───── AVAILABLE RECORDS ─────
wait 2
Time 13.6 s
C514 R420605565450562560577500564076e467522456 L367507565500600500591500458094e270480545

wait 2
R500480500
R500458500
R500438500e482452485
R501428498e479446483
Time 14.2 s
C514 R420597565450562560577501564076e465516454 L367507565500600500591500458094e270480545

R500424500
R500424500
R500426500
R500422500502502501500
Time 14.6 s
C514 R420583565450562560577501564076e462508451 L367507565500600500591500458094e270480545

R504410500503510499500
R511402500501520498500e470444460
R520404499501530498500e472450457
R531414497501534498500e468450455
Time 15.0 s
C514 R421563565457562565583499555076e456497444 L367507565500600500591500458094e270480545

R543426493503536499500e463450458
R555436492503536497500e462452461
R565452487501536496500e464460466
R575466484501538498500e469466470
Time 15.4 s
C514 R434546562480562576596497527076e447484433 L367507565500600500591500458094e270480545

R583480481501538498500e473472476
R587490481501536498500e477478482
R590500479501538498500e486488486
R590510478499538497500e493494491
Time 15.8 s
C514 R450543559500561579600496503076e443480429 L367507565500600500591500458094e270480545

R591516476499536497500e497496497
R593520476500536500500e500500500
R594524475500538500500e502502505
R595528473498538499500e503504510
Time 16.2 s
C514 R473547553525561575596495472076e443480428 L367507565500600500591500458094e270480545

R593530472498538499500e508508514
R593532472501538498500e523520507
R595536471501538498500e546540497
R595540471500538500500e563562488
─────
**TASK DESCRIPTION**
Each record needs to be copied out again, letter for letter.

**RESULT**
wait 2
Time 13.6 s
C514 R420605565450562560577500564076e467522456 L367507565500600500591500458094e270480545

wait 2
R500480500
R500458500
R500438500e482452485
R501428498e479446483
Time 14.2 s
C514 R420597565450562560577501564076e465516454 L367507565500600500591500458094e270480545

R500424500
R500424500
R500426500
R500422500502502501500
Time 14.6 s
C514 R420583565450562560577501564076e462508451 L367507565500600500591500458094e270480545

R504410500503510499500
R511402500501520498500e470444460
R520404499501530498500e472450457
R531414497501534498500e468450455
Time 15.0 s
C514 R421563565457562565583499555076e456497444 L367507565500600500591500458094e270480545

R543426493503536499500e463450458
R555436492503536497500e462452461
R565452487501536496500e464460466
R575466484501538498500e469466470
Time 15.4 s
C514 R434546562480562576596497527076e447484433 L367507565500600500591500458094e270480545

R583480481501538498500e473472476
R587490481501536498500e477478482
R590500479501538498500e486488486
R590510478499538497500e493494491
Time 15.8 s
C514 R450543559500561579600496503076e443480429 L367507565500600500591500458094e270480545

R591516476499536497500e497496497
R593520476500536500500e500500500
R594524475500538500500e502502505
R595528473498538499500e503504510
Time 16.2 s
C514 R473547553525561575596495472076e443480428 L367507565500600500591500458094e270480545

R593530472498538499500e508508514
R593532472501538498500e523520507
R595536471501538498500e546540497
R595540471500538500500e563562488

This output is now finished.